Well, there’s a lot of “You’re mean, so you’re wrong.” And there’s a lot of “Why don’t you prove that they’re wrong instead of making fun of them?”. And last but not least, there’s a lot of “Yeah, well, the fibonacci series is just a pattern of numbers too, but it’s really important”.
On the first: Yeah, fine, I’m mean. But I get pretty pissed at seeing people get screwed over by charlatans. The vortex math guys use this stuff to take money from “investors” based on their claims about producing limitless free energy, UFO space drives, and cancer cures. This isn’t abstract: this kind of nonsense hurts people. They people who are pushing these scams deserve to be mocked, without mercy. They don’t deserve kindness or respect, and they’re not going to get it from me.
I’d love to be proved wrong on this. One of my daughter’s friends is currently dying of cancer. I’d give up nearly anything to be able to stop her, and other children like her, from dying an awful death. If the vortex math folks could do anything for this poor kid, I would gladly grovel and humiliate myself at their feet.
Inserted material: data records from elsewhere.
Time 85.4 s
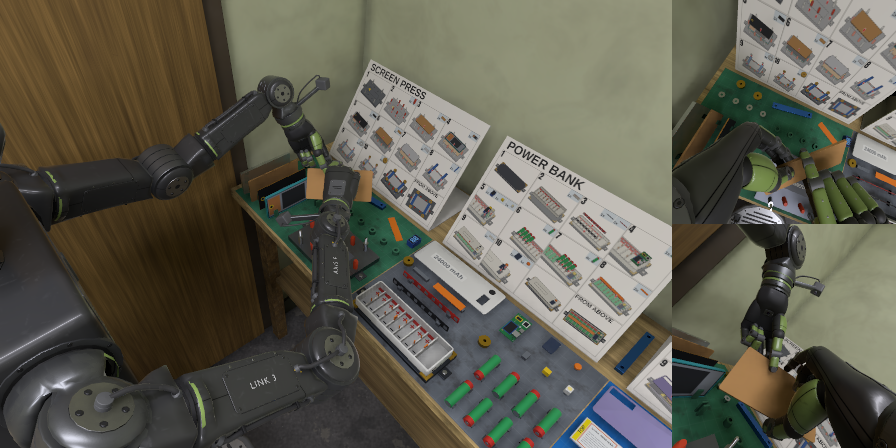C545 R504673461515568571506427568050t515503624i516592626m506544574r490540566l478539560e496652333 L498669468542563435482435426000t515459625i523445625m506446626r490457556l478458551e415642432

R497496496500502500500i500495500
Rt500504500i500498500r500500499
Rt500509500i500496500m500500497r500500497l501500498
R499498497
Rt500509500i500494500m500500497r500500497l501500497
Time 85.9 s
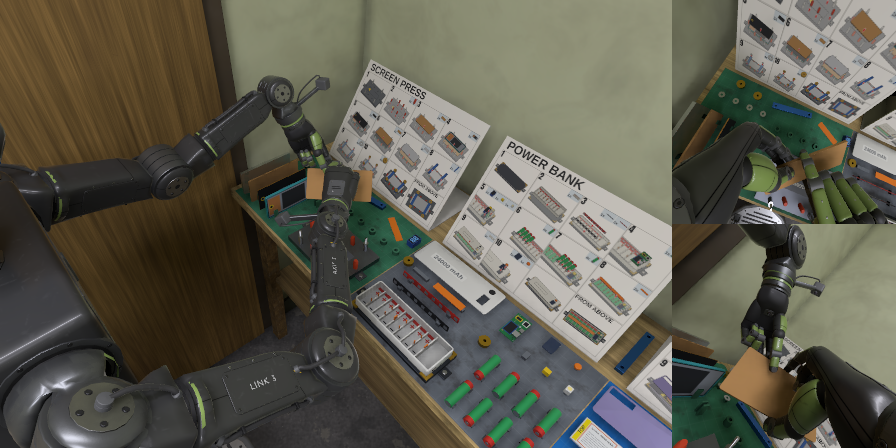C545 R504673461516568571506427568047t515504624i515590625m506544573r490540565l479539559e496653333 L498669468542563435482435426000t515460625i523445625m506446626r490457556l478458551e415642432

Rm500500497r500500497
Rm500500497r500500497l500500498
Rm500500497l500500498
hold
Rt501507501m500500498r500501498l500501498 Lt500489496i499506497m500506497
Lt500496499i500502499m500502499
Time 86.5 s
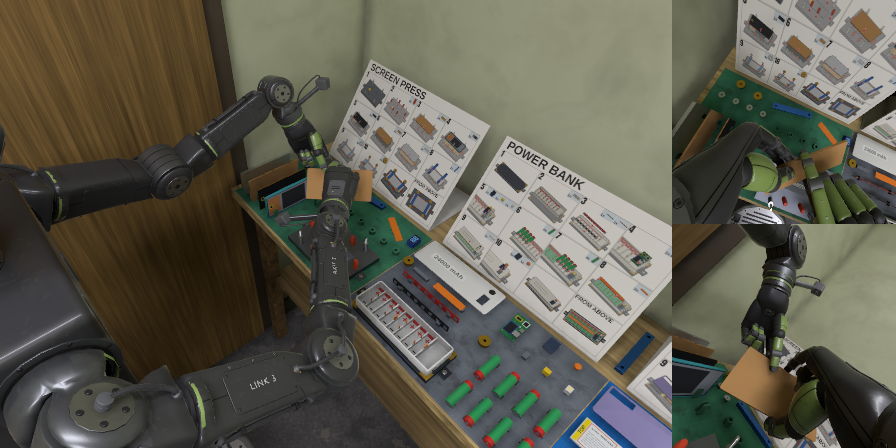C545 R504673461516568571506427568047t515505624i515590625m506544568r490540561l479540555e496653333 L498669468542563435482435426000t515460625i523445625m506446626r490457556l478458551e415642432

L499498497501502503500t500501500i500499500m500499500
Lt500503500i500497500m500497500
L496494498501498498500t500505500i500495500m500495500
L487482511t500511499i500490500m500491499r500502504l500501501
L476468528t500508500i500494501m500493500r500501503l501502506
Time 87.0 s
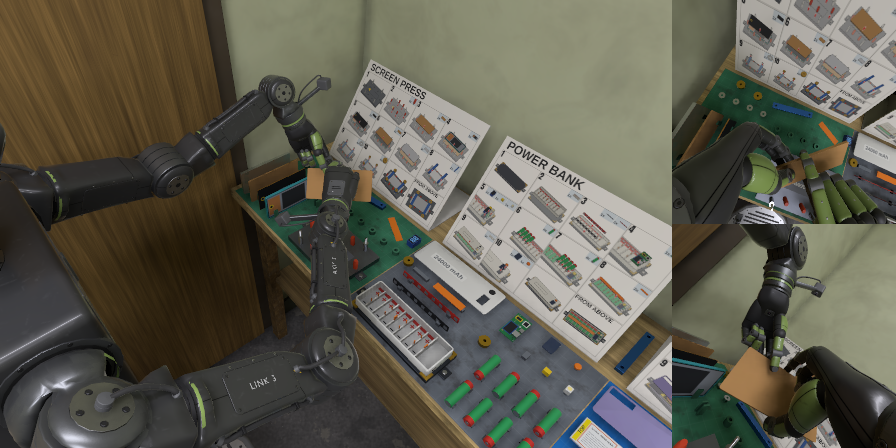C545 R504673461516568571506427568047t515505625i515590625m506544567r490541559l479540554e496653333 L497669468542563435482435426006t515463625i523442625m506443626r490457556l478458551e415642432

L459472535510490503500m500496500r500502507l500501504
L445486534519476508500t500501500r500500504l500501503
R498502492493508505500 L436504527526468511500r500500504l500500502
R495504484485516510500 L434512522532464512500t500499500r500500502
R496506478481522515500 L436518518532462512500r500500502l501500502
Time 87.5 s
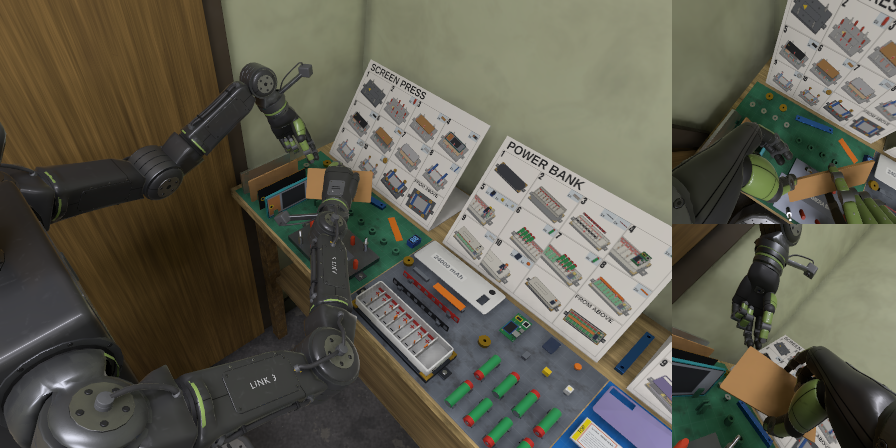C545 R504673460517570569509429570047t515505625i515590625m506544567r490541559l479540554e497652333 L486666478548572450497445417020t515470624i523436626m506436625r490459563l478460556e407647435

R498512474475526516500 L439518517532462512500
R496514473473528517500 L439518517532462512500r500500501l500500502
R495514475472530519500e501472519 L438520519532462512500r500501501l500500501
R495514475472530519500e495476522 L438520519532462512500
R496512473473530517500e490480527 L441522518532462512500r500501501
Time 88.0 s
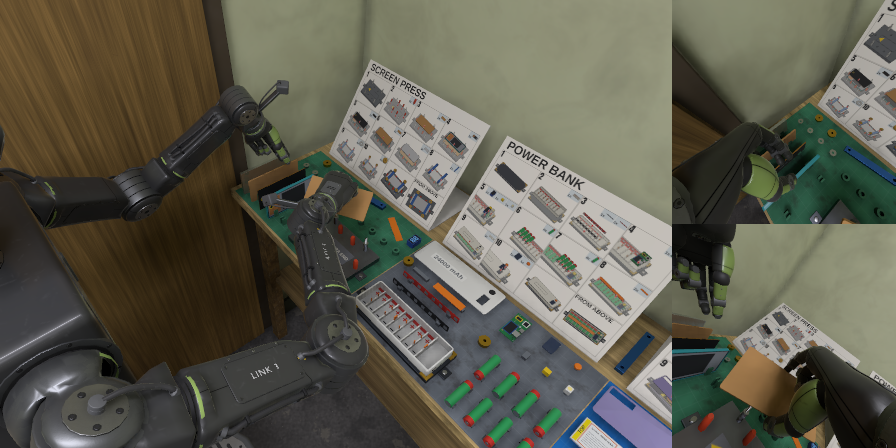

I would dedicate the rest of my life to nothing but helping them in their work.
But the fact is, when they talk about the miraculous things vortex math can do? At best, they’re delusional; more likely, they’re just lying. There is no cure for cancer in [1, 2, 4, 8, 7, 5, 1].
As for the Fibonacci series: well. It’s an interesting pattern. It does appear to show up in some interesting places in nature. But there are two really important differences.
- The Fibonacci series shows up in every numeric notation, in every number base, no matter how you do numbers.
- It does show up in nature. This is key: there’s more to it than just words and vague assertions. You can really find fragments of the Fibonacci series in nature. By doing a careful mathematical analysis, you can find the Fibonacci series in numerous places in mathematics, such as the solutions to a range of interesting dynamic optimization problems. When you find a way of observing the vortex math pattern in nature, or a way of producing actual numeric solutions for real problems, in a way that anyone can reproduce, I’ll happily give it another look.
- The Fibonacci series does appear in nature – but it’s also been used by numerous crackpots to make ridiculous assertions about how the world must work!